Ekonomi alanında komşunun kuyusunu kazmak (beggar thy neighbour) olarak adlandırılan bu yönelim zaman zaman daha büyük bir bütünleşme karşısında ulusal çıkarların savunulduğu şeklinde yorumlanıyor, popüler söylemlere zemin kazandırarak korumacı politikaların daha yüksek sesle dillendirilmesine yol açabiliyor. Ancak 1930’lar dünyasındakine benzer bir “görüyorum ve arttırıyorum” devalüasyonlarını beklemek safdillik olacaktır. Daha ziyade Avro’ya dahil olmama kararı vermekle övünen Tony Blair ve Gordon Brown’un temsil ettiği çizgiyi “AB’den çıksak daha iyi olabilir” noktasına götüren Britanya Başbakanı Cameron’un referandum önerisine benzer siyasi manevralar ve kurumsal bağımsızlığını kazanmış Merkez Bankalarıyla hükümetler arasında gerilime yol açabilecek bir “nasıl müdahale” tartışması beklemek gerekiyor.
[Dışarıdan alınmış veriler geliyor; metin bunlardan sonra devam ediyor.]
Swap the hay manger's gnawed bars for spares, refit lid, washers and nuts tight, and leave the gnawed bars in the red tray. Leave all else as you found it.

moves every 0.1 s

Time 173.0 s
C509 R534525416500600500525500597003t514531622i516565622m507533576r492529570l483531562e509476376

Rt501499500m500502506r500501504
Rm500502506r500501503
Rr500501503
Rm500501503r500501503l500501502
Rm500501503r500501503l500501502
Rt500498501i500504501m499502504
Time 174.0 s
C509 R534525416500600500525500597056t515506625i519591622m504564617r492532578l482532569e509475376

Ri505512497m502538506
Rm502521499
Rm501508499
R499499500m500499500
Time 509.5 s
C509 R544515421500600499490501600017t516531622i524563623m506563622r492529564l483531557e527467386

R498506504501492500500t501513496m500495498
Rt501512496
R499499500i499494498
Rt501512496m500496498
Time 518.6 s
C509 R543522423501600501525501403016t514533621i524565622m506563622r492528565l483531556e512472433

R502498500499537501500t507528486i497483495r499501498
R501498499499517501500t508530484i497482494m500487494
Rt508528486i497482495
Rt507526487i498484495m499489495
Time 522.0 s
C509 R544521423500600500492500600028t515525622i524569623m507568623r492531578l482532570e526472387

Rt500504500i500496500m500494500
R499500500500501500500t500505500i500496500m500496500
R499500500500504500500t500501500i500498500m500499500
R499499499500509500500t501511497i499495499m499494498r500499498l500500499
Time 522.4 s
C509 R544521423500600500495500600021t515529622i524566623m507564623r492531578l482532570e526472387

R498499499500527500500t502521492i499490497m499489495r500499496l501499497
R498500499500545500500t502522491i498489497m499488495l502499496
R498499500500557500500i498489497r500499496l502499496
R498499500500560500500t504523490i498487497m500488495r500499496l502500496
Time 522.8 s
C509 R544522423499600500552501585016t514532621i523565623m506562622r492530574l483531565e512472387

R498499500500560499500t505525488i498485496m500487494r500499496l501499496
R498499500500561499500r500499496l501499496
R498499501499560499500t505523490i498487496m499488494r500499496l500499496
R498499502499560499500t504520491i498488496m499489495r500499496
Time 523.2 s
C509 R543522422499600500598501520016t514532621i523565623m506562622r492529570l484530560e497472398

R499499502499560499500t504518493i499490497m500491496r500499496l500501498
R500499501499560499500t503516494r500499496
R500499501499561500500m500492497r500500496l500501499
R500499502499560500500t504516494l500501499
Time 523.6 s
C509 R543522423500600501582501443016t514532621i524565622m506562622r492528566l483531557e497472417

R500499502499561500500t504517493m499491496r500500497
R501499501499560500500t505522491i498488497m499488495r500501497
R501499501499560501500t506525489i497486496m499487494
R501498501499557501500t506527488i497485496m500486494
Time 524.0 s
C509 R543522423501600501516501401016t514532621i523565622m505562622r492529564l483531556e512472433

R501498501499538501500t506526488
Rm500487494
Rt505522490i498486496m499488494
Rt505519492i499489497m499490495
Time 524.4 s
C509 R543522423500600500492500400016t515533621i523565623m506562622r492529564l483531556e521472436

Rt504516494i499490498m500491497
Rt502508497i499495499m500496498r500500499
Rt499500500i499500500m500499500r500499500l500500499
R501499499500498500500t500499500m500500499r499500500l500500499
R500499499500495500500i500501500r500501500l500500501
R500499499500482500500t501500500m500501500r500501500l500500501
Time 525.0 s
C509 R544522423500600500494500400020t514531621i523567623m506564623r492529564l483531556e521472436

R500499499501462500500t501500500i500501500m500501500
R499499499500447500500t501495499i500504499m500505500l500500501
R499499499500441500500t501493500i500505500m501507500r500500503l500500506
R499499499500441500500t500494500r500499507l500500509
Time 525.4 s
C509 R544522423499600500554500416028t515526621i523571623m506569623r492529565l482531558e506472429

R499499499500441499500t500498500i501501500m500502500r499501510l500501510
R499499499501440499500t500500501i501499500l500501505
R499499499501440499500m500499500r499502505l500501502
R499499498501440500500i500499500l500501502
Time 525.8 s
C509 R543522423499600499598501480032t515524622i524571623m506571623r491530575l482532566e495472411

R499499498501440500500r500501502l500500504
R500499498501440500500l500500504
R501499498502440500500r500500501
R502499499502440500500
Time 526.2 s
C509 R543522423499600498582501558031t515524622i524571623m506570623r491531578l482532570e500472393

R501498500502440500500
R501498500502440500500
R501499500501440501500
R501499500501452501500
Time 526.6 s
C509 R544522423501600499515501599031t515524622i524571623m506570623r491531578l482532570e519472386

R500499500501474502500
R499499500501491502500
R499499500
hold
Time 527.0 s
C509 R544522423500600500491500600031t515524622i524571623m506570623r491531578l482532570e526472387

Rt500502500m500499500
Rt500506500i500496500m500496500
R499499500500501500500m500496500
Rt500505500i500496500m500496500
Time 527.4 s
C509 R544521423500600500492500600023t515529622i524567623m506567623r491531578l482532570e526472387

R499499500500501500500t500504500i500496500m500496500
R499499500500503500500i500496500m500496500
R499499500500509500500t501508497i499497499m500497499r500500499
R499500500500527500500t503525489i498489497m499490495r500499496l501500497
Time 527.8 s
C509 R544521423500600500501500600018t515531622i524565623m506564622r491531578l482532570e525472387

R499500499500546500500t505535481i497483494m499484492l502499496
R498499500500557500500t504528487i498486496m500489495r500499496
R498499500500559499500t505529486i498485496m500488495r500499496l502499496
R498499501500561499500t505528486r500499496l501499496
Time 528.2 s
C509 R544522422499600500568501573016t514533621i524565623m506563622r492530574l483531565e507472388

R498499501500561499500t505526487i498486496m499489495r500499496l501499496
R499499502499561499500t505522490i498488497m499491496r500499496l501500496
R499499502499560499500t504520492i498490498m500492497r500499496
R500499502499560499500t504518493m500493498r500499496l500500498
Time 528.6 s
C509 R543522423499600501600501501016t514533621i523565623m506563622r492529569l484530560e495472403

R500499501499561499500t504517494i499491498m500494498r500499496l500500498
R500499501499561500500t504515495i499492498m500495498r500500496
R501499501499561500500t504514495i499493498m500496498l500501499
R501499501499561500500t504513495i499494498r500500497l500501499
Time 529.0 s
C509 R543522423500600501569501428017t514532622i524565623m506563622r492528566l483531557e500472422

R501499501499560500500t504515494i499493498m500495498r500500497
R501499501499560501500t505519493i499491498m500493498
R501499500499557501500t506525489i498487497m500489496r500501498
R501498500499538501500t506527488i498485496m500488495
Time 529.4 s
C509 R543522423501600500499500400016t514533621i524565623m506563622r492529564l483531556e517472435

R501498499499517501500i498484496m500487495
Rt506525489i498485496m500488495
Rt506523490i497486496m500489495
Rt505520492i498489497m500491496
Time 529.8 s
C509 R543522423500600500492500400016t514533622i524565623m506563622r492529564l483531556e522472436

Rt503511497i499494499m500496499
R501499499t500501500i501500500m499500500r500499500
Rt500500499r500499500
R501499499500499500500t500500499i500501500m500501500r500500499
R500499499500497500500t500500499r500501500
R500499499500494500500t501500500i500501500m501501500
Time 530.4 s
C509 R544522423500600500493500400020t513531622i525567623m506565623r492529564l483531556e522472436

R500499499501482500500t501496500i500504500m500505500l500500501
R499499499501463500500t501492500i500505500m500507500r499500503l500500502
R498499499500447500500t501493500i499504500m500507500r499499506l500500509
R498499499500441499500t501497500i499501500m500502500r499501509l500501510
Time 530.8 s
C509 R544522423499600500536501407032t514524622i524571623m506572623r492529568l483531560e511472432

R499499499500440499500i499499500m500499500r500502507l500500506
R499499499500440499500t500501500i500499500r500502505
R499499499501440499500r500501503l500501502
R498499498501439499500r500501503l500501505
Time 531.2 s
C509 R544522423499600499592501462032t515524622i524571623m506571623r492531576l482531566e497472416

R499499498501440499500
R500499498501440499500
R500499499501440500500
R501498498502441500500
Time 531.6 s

Ayrıca kura müdahalenin son derece sınırlı ve geçici etkiler yaratacağı konusunda piyasa hakimiyetini kabullenmiş bir ekonomi teknokratları zümresinin birçok ülkede iş başında olduğunu unutmamak gerekli.
2013’teki kur savaşları, küresel finansal krize merkez ülkelerde verilen miktarsal gevşeme tepkisinin uzantısı gibi görünüyor. Sermayenin daha karlı mecralara akışı sonucu “yükselen piyasa” olarak adlandırılan ve daha fazla gelişme potansiyeli vaat eden ülkelerin para birimleri değerleniyor. Bu ülkeler rezerv birikiminde bulunurken ve aşırı değerlenme ve bunun yaratabileceği cari açık gibi sorunlarla boğuşurken enflasyonist bir baskı yaratmadan kendi para birimlerinin değerini düşürmenin yollarını arıyorlar. Öte yandan gelişmiş kapitalist ülkelerdeki teknokratlar da kendi ülkelerinde, diğer ülkelerde tahvil alımı yoluyla piyasada dolaşan paraya müdahale etme ve kendi reel faizlerini aşağı çekerek durgunluğu aşmaya çalışıyorlar. Bu gelişmeler, geç kapitalistleşen ülkelerde de faiz indirimlerini kolaylaştırıyor. Ancak burada otomatik bir bağ bulunmuyor. Karlı mahreç arayışındaki sermayenin giriş ve çıkışları ile ülkenin örneğin kamu borç oranı gibi bazı makroekonomik göstergeleri ve bu göstergelerin siyasal projelere tahvili dolayımıyla bu eğilimin somuta dönüşüp dönüşmediğini görmeye çalışıyoruz.
Kur savaşları piyasaya sürekli müdahalenin gerçekleştiğinin, piyasaların sürekli olarak yeniden kurulduğunun ifadesi. Aynı zamanda krize verilen tepkinin yeni kriz koşulları ürettiğinin.